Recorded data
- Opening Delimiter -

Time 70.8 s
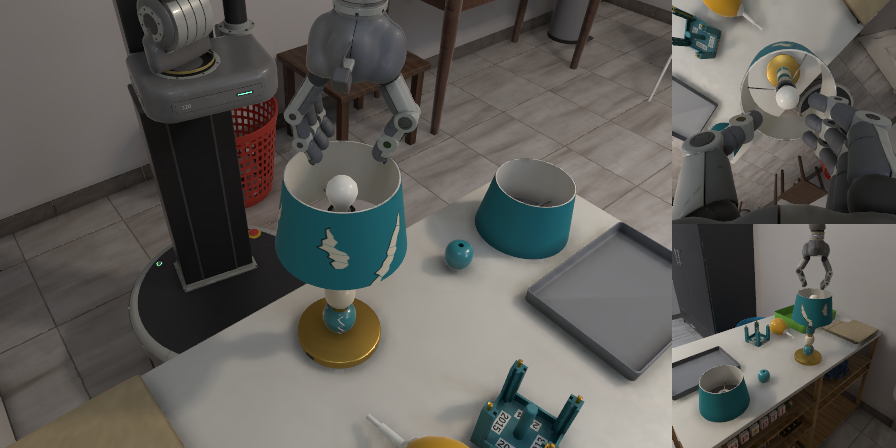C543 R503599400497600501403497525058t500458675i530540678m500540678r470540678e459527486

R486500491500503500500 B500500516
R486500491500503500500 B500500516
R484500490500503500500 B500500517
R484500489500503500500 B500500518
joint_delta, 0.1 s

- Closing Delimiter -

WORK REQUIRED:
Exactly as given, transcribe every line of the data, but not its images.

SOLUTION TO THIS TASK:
Time 70.8 s
C543 R503599400497600501403497525058t500458675i530540678m500540678r470540678e459527486

R486500491500503500500 B500500516
R486500491500503500500 B500500516
R484500490500503500500 B500500517
R484500489500503500500 B500500518
joint_delta, 0.1 s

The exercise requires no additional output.